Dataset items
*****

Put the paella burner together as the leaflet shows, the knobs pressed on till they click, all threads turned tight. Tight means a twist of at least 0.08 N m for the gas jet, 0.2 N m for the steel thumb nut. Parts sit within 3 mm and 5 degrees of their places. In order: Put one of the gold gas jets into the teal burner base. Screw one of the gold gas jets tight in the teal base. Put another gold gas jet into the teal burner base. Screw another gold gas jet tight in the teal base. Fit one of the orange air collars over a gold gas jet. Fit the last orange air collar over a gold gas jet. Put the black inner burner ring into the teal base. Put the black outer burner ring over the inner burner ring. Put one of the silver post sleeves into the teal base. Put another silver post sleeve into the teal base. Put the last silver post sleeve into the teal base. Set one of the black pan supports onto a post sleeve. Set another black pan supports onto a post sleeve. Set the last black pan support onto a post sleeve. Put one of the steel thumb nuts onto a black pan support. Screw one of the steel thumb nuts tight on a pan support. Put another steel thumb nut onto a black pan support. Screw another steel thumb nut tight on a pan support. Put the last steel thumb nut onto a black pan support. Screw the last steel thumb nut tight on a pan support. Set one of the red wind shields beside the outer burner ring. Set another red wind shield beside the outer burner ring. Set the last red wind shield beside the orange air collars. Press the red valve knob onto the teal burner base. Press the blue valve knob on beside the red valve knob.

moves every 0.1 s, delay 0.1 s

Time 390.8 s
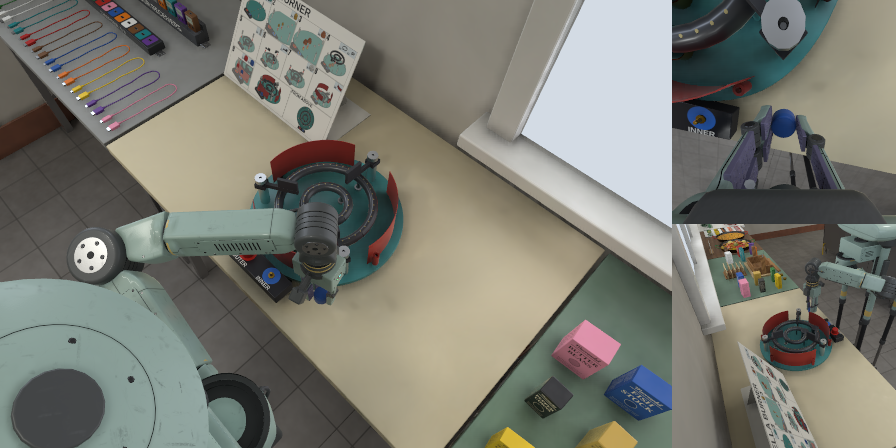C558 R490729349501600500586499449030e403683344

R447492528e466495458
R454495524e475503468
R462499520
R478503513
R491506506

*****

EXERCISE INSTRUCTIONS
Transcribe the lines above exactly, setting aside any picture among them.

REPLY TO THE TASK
Put the paella burner together as the leaflet shows, the knobs pressed on till they click, all threads turned tight. Tight means a twist of at least 0.08 N m for the gas jet, 0.2 N m for the steel thumb nut. Parts sit within 3 mm and 5 degrees of their places. In order: Put one of the gold gas jets into the teal burner base. Screw one of the gold gas jets tight in the teal base. Put another gold gas jet into the teal burner base. Screw another gold gas jet tight in the teal base. Fit one of the orange air collars over a gold gas jet. Fit the last orange air collar over a gold gas jet. Put the black inner burner ring into the teal base. Put the black outer burner ring over the inner burner ring. Put one of the silver post sleeves into the teal base. Put another silver post sleeve into the teal base. Put the last silver post sleeve into the teal base. Set one of the black pan supports onto a post sleeve. Set another black pan supports onto a post sleeve. Set the last black pan support onto a post sleeve. Put one of the steel thumb nuts onto a black pan support. Screw one of the steel thumb nuts tight on a pan support. Put another steel thumb nut onto a black pan support. Screw another steel thumb nut tight on a pan support. Put the last steel thumb nut onto a black pan support. Screw the last steel thumb nut tight on a pan support. Set one of the red wind shields beside the outer burner ring. Set another red wind shield beside the outer burner ring. Set the last red wind shield beside the orange air collars. Press the red valve knob onto the teal burner base. Press the blue valve knob on beside the red valve knob.

moves every 0.1 s, delay 0.1 s

Time 390.8 s
C558 R490729349501600500586499449030e403683344

R447492528e466495458
R454495524e475503468
R462499520
R478503513
R491506506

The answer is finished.